Sara182 · 26/04/2023 22:19

Good evening all.

I am panicking about my upcoming child arrangement order hearing. Is it likely if tow parents are working Monday - Friday 9-5, that every weekend contact will be ordered?

OP posts:
Dontbelieveaword · 26/04/2023 22:52

Has there been no inkling whatsoever in the build up to the hearing of what both parties are wanting/requesting or are you disagreeing? Is one party asking for 50/50 shared contact?
If there are no reasons not to (eg, abuse, neglect etc) and one party is asking for weekend contact then it's likely that they could order either every other weekend or a split weekend.
But it's impossible to predict or even guess on so little information, I'm afraid.

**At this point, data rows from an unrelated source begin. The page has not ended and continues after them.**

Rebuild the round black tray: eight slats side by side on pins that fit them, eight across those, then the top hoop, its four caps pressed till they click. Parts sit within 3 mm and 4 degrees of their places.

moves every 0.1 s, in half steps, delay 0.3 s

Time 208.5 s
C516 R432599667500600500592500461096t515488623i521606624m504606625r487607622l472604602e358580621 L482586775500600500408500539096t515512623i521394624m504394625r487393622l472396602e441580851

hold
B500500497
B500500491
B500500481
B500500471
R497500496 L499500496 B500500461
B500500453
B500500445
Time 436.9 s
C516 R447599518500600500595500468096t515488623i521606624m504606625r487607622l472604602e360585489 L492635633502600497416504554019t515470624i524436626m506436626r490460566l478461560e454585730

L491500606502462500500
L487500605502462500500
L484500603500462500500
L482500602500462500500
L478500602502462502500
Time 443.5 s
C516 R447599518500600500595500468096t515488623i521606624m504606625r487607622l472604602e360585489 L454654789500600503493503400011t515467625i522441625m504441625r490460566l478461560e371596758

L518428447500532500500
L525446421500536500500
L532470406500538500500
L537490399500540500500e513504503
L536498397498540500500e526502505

ThisSingleMama · 26/04/2023 22:55

Very unlikely!

TizerorFizz · 26/04/2023 22:55

@Sara It depends on age of children and their views. What else do Dc do at weekends? It’s quite usual for the non resident parent to have 5/14 days/nights. So I would start thinking about how this might be accommodated. Is there any reason why weekends plus a weekday are difficult?

ForTheSakeOfThePenguin · 26/04/2023 23:00

It is unlikely, kids need their weekends with each parent to bond with them. I think it is almost impossible for this to happen UNLESS you agree to it OR if your children are teenagers with strong views of where they want to spend the weekend.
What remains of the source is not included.